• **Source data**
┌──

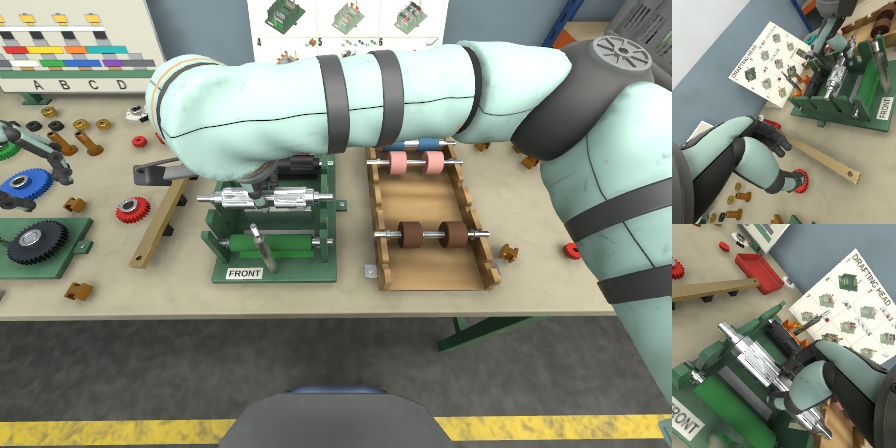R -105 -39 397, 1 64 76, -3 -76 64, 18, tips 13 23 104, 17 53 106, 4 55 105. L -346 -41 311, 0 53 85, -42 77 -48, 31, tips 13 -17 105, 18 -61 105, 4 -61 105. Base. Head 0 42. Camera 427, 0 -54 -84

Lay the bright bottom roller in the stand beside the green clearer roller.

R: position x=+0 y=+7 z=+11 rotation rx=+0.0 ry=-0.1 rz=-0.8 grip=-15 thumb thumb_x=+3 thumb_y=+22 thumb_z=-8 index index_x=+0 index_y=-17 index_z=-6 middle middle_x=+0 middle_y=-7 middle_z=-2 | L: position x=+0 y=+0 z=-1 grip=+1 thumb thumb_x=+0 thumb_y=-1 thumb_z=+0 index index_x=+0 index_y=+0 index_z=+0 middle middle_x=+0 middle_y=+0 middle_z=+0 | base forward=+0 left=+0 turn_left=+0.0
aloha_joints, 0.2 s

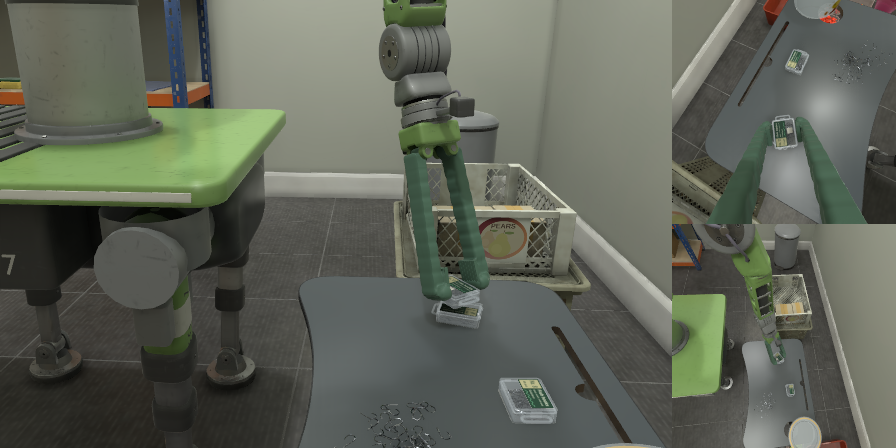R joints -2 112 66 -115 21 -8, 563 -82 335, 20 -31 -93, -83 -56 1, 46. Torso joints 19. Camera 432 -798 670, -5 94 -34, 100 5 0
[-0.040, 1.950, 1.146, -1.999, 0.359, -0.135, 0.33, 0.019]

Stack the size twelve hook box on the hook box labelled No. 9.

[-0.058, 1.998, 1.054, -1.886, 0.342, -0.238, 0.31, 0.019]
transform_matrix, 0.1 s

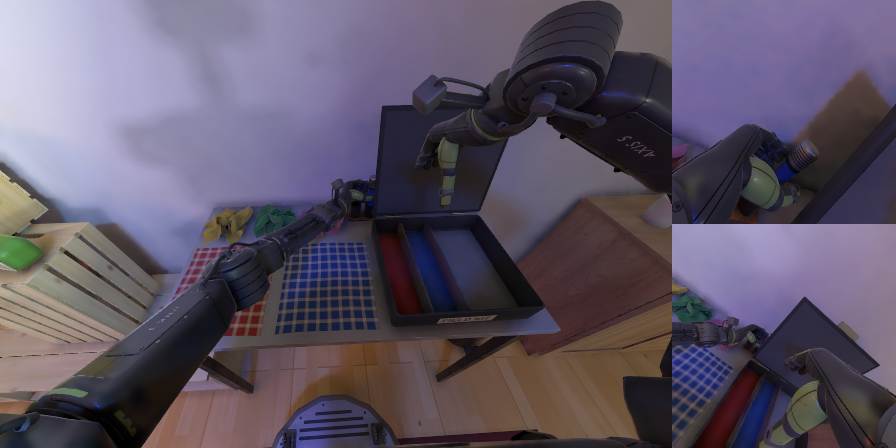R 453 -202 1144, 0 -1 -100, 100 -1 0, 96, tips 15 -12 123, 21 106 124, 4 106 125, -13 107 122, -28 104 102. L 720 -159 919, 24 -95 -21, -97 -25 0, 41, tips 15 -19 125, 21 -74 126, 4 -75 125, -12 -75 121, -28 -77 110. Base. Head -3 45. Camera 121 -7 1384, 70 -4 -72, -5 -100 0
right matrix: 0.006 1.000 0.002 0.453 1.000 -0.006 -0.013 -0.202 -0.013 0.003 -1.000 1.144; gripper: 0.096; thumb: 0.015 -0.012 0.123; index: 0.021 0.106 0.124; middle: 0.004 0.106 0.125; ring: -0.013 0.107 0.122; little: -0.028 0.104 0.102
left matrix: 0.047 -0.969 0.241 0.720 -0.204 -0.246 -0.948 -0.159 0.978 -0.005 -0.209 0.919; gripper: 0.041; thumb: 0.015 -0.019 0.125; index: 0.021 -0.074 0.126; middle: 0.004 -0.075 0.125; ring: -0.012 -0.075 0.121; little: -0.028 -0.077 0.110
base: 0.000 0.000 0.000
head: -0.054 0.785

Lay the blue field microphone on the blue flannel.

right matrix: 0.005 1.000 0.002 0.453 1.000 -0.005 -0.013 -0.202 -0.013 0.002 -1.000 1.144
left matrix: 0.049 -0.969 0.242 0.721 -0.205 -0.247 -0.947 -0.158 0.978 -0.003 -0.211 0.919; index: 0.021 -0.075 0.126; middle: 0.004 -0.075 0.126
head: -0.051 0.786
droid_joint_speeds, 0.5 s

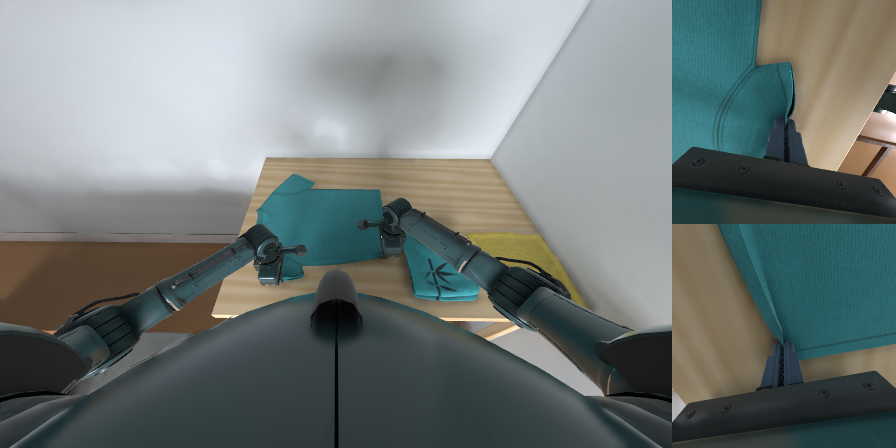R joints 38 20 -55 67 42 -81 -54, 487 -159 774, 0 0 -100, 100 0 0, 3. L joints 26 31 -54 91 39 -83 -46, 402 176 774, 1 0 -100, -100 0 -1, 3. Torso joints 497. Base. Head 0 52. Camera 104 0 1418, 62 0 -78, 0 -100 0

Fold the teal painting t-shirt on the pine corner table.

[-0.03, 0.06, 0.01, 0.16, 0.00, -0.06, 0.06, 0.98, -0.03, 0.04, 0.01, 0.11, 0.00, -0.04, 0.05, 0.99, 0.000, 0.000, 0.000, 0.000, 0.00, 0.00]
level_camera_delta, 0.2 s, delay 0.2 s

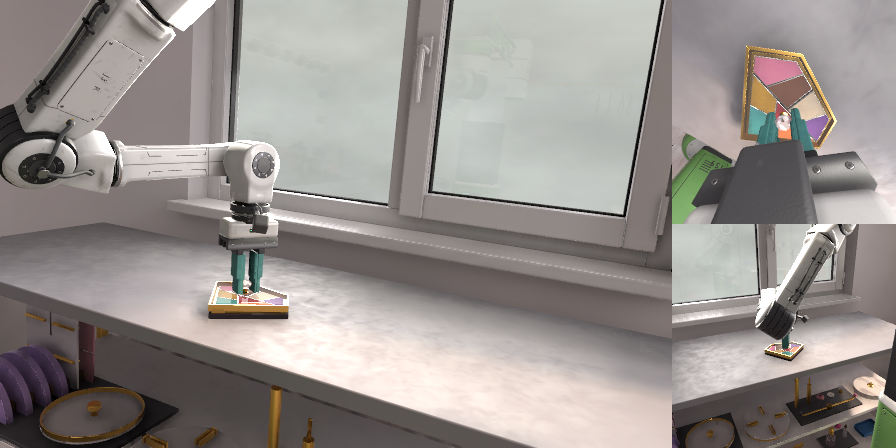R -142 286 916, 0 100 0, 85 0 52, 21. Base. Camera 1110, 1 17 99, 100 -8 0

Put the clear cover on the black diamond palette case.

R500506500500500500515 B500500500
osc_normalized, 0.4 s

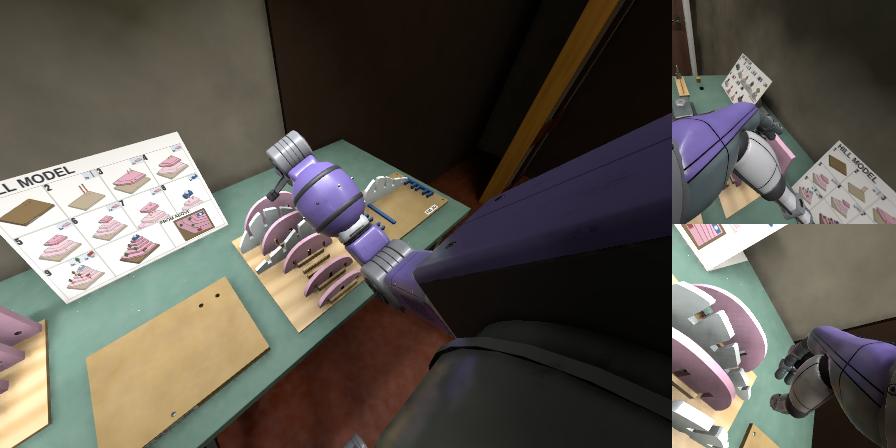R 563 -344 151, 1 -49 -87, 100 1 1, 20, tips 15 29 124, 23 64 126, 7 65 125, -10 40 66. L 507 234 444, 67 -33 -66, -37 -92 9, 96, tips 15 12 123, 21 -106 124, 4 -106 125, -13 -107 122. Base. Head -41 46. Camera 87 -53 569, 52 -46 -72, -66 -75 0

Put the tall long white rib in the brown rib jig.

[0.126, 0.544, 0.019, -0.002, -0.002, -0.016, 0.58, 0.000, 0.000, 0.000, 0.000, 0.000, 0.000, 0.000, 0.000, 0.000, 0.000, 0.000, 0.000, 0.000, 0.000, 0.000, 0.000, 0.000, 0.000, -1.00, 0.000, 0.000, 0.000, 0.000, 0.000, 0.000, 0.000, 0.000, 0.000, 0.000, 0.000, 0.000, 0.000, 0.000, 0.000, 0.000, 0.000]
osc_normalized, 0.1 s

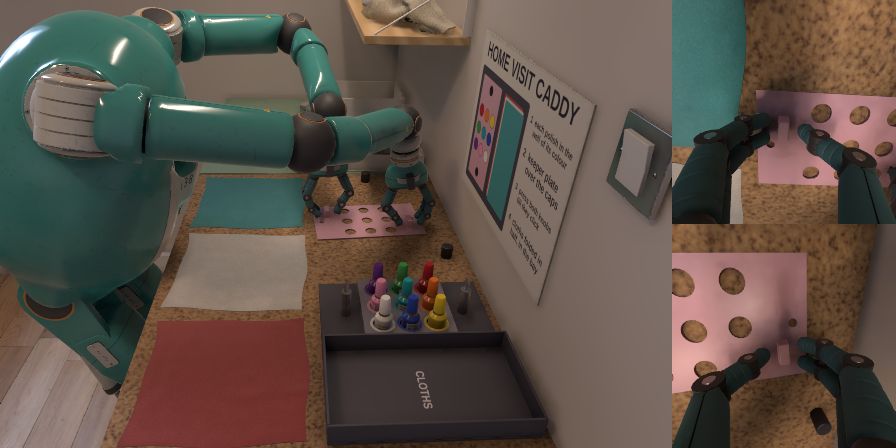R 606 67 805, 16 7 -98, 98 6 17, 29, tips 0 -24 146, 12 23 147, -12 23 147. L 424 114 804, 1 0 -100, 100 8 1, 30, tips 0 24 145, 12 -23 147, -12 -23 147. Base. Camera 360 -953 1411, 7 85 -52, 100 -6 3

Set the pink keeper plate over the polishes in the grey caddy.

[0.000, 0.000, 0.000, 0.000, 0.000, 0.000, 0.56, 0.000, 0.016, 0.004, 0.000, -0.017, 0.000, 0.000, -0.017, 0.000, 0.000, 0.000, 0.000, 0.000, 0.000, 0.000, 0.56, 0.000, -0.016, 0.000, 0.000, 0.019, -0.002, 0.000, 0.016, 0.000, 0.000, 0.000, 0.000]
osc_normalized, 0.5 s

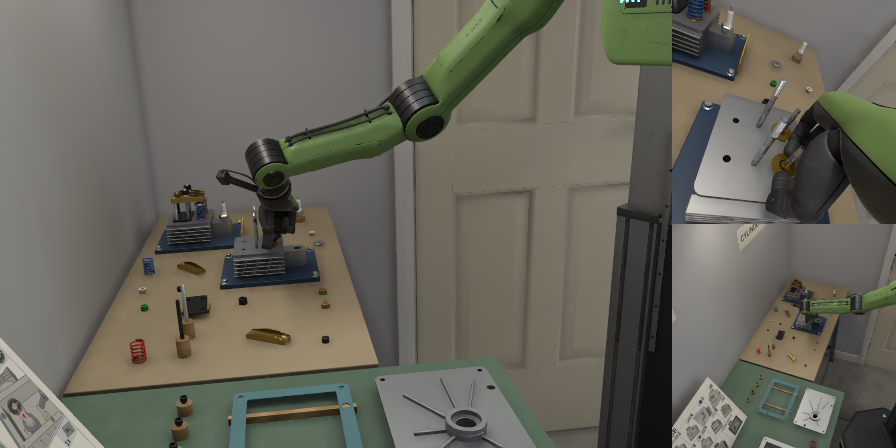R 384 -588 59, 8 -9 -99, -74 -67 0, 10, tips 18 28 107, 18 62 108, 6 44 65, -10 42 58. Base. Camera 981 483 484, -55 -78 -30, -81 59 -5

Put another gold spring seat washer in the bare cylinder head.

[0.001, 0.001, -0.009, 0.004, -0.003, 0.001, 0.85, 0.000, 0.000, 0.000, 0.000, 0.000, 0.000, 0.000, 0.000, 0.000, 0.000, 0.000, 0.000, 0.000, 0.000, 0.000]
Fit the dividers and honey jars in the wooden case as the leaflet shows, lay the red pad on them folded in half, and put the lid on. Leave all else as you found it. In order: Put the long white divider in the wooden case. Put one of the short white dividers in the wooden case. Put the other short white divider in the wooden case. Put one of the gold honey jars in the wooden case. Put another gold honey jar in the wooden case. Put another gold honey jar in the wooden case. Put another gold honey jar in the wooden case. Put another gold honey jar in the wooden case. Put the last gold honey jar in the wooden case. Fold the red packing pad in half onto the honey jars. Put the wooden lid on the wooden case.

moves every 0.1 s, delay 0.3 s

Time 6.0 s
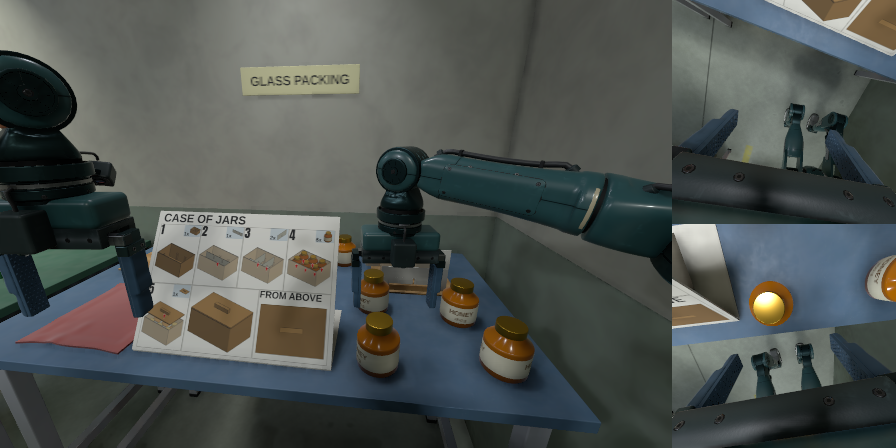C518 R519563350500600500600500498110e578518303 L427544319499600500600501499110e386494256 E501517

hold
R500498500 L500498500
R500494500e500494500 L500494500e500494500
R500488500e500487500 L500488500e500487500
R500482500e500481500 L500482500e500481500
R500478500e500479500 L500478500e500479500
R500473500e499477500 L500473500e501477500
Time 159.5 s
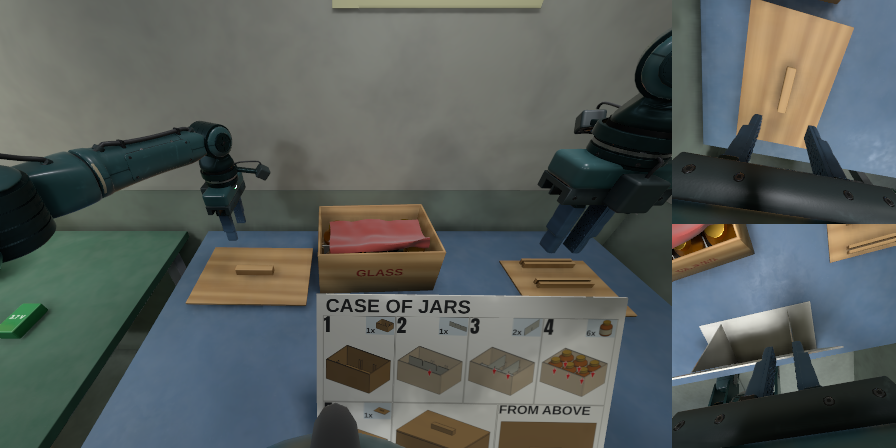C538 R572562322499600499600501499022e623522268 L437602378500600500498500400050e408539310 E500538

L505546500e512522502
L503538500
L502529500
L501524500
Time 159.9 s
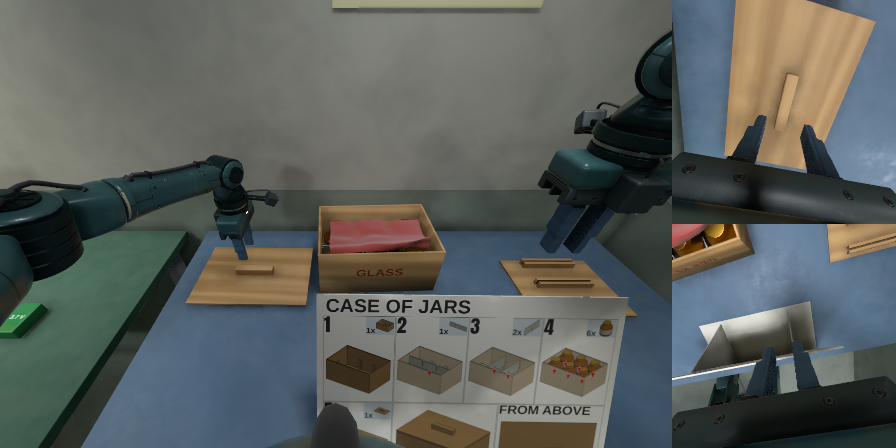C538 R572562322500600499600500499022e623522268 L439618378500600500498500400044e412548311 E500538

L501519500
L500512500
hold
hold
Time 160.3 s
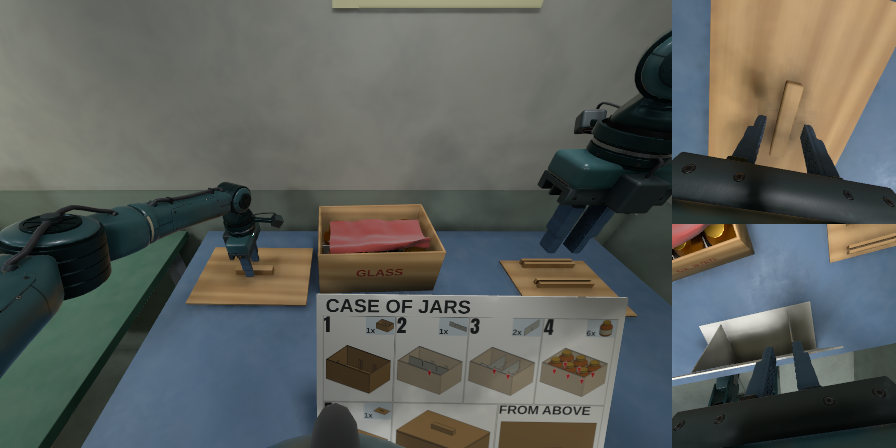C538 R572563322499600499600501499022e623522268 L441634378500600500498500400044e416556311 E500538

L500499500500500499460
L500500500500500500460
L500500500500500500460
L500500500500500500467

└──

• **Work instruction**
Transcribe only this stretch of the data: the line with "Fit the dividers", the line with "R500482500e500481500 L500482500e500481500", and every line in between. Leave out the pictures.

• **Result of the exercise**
Fit the dividers and honey jars in the wooden case as the leaflet shows, lay the red pad on them folded in half, and put the lid on. Leave all else as you found it. In order: Put the long white divider in the wooden case. Put one of the short white dividers in the wooden case. Put the other short white divider in the wooden case. Put one of the gold honey jars in the wooden case. Put another gold honey jar in the wooden case. Put another gold honey jar in the wooden case. Put another gold honey jar in the wooden case. Put another gold honey jar in the wooden case. Put the last gold honey jar in the wooden case. Fold the red packing pad in half onto the honey jars. Put the wooden lid on the wooden case.

moves every 0.1 s, delay 0.3 s

Time 6.0 s
C518 R519563350500600500600500498110e578518303 L427544319499600500600501499110e386494256 E501517

hold
R500498500 L500498500
R500494500e500494500 L500494500e500494500
R500488500e500487500 L500488500e500487500
R500482500e500481500 L500482500e500481500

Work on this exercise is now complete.